Introduction: A strong family history of breast and/or ovarian cancer can often be explained by small insertions, deletions, or substitutions in BRCA1 or BRCA2 and large genomic rearrangements in BRCA1. However, there is little evidence that genomic rearrangements are a major factor in BRCA2 associated breast cancer and the frequencies of rearrangements in BRCA1 in large clinic based populations are unknown.
Objective: To investigate the frequency of large genomic rearrangements in BRCA1 and BRCA2 in a large clinic based population at high risk of developing breast and/or ovarian cancer.
Methods: Multiplex ligation dependent probe amplification was used to comprehensively screen BRCA1 and/or BRCA2 in 312 index cases.

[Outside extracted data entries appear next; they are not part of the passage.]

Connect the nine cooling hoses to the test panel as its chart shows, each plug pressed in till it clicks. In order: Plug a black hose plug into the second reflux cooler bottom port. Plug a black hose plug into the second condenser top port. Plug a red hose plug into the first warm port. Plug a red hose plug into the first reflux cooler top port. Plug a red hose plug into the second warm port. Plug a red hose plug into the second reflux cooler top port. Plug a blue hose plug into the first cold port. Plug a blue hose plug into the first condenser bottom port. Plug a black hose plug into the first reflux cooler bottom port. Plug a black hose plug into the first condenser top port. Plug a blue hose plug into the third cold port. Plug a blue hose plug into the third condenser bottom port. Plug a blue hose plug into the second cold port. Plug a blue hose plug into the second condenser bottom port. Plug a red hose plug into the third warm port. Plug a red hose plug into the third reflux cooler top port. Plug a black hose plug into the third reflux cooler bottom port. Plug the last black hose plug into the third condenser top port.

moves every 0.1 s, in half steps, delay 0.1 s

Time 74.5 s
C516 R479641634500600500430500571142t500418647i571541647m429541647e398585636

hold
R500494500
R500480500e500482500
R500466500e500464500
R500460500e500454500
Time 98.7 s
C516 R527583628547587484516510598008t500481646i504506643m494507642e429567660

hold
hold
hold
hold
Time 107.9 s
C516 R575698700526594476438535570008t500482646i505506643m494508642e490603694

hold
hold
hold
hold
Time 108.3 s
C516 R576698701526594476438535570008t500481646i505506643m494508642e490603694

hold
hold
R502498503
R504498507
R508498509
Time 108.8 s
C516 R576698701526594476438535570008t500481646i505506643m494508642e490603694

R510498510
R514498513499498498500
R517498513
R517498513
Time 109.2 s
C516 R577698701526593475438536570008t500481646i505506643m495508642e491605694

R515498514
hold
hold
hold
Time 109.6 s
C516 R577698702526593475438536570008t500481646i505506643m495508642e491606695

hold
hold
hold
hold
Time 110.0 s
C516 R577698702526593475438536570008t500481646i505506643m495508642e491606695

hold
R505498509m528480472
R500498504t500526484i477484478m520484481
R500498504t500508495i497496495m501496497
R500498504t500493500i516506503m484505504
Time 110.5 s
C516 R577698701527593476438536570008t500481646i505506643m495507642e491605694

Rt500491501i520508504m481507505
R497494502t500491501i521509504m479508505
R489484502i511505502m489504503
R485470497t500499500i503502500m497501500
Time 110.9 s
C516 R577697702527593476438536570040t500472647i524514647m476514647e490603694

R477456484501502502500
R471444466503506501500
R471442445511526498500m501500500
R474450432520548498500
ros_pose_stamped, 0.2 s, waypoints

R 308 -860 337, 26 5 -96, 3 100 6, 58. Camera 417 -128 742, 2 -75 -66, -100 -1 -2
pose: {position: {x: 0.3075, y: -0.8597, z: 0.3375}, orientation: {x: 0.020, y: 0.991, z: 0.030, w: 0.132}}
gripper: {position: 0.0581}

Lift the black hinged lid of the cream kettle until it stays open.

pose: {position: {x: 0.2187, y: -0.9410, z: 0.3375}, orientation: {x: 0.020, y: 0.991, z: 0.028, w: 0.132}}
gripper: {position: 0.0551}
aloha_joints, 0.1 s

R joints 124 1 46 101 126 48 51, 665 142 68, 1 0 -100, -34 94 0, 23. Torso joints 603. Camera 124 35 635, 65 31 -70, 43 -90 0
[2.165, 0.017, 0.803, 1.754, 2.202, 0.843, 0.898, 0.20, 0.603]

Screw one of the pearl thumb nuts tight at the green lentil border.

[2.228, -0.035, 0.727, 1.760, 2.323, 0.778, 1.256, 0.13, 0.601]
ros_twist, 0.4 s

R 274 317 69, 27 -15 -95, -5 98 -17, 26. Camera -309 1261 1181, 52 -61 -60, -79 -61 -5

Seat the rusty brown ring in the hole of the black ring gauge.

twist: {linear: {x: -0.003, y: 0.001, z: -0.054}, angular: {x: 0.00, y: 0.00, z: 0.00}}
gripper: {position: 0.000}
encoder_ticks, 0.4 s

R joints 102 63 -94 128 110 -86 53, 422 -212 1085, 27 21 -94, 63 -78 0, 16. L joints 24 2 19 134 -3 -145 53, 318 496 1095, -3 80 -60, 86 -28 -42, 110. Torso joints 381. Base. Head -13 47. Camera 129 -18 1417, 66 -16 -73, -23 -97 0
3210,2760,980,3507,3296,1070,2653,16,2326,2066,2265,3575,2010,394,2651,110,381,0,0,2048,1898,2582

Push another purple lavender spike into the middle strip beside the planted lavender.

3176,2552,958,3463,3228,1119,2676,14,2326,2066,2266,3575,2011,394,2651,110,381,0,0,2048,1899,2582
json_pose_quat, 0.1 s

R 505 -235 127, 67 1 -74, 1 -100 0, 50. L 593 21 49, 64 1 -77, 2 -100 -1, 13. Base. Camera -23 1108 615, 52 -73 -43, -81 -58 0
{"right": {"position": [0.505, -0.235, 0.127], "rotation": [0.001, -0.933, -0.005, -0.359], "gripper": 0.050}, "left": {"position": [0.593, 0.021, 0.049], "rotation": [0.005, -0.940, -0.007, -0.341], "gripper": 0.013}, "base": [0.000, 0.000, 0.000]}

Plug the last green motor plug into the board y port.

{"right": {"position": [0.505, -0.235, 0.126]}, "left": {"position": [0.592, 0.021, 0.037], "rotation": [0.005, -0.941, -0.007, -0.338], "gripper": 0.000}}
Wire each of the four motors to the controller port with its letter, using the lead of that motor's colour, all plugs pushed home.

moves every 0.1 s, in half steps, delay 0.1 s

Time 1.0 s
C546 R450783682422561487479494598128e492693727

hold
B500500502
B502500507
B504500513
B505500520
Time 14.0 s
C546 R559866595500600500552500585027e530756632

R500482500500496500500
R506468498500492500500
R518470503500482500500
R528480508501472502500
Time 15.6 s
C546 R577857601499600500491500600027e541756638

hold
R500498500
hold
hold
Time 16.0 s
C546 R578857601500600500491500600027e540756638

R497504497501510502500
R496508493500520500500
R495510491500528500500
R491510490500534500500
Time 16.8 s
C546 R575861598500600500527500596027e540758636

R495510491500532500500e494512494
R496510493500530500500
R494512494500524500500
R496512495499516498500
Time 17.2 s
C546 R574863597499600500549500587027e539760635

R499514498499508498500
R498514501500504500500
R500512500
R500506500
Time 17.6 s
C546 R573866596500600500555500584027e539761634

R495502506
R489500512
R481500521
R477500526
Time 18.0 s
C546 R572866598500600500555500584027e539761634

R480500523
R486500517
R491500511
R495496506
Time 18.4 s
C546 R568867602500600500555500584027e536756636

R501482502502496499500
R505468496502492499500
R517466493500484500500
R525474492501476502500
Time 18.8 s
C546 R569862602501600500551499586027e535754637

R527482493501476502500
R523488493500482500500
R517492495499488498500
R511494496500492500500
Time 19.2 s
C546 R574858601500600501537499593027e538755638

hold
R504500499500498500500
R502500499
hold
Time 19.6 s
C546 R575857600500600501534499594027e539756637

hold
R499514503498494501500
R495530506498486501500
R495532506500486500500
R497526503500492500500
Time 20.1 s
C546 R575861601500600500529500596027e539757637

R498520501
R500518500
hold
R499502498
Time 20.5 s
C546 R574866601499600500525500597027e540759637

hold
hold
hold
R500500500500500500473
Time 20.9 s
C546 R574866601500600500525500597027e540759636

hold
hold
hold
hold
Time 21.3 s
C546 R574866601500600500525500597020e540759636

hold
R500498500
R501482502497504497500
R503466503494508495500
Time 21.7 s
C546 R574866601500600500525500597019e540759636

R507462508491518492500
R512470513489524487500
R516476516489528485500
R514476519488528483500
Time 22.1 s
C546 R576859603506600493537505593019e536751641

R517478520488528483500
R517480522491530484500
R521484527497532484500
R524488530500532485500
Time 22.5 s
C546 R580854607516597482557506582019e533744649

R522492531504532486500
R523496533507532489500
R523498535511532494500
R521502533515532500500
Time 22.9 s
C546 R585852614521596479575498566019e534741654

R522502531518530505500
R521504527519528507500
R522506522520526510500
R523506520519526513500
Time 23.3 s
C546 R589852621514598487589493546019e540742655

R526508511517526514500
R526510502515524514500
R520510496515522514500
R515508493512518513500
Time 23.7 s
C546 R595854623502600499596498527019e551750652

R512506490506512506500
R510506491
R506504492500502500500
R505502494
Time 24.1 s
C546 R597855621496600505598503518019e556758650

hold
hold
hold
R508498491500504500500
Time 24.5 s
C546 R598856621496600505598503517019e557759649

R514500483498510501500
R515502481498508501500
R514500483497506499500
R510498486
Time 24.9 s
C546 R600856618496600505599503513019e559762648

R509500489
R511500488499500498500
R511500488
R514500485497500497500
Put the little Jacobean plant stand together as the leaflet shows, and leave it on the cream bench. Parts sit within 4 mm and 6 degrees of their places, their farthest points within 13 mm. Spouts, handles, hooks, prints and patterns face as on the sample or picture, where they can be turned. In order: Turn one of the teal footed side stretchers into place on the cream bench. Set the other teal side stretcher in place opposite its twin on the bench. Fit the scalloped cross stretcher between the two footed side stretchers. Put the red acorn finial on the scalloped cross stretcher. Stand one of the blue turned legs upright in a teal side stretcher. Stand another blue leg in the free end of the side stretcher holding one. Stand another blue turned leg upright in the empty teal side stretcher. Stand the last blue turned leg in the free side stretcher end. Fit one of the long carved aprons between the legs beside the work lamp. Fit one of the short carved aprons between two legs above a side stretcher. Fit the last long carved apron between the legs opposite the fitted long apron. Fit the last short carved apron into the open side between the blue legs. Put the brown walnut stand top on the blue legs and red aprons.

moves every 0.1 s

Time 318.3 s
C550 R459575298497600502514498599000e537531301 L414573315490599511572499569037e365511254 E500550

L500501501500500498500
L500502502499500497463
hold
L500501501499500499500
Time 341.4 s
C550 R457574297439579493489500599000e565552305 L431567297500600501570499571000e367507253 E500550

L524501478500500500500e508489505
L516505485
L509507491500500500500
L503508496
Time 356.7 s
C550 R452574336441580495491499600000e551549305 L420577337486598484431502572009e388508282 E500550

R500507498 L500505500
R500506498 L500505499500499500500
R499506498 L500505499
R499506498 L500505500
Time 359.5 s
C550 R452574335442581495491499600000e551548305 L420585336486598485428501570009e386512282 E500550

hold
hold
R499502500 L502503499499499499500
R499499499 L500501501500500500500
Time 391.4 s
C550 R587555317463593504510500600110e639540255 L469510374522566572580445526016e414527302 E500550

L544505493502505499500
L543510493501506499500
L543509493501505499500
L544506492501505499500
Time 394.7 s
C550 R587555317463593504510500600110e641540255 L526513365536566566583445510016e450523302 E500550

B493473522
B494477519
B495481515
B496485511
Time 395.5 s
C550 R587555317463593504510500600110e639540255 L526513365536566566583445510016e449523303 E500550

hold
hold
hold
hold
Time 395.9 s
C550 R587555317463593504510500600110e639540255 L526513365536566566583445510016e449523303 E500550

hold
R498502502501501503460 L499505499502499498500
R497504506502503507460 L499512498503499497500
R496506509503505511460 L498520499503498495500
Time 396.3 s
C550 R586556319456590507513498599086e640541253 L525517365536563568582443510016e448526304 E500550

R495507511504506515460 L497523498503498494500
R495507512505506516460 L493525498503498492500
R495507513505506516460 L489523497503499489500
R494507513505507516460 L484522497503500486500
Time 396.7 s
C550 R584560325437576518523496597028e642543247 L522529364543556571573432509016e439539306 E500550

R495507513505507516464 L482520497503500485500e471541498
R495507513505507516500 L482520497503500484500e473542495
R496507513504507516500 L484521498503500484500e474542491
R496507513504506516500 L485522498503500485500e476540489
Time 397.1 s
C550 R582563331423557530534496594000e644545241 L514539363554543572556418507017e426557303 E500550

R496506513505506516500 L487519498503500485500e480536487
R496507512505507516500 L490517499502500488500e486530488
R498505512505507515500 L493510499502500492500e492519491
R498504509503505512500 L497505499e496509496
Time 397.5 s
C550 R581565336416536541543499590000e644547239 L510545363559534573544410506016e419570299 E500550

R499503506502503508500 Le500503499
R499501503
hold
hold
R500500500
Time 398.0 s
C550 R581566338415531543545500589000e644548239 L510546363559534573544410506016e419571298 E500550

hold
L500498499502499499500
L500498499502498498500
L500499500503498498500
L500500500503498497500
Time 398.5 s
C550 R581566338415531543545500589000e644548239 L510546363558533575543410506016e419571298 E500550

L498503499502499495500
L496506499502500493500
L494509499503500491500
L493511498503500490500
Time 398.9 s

Results: Three novel deletions detected in BRCA2 were found exclusively in families with at least one case of male breast cancer. Novel rearrangements in BRCA1 were detected mostly in families with both breast and ovarian cancer. Families with these mutations were significantly younger at average age of cancer diagnosis.
Conclusion: Screening for large genomic rearrangements in both BRCA1 and BRCA2 is strongly supported by this study, in particular in multiple case breast/ovarian families with a young age of onset (BRCA1) and families containing at least one case of male breast cancer (BRCA2).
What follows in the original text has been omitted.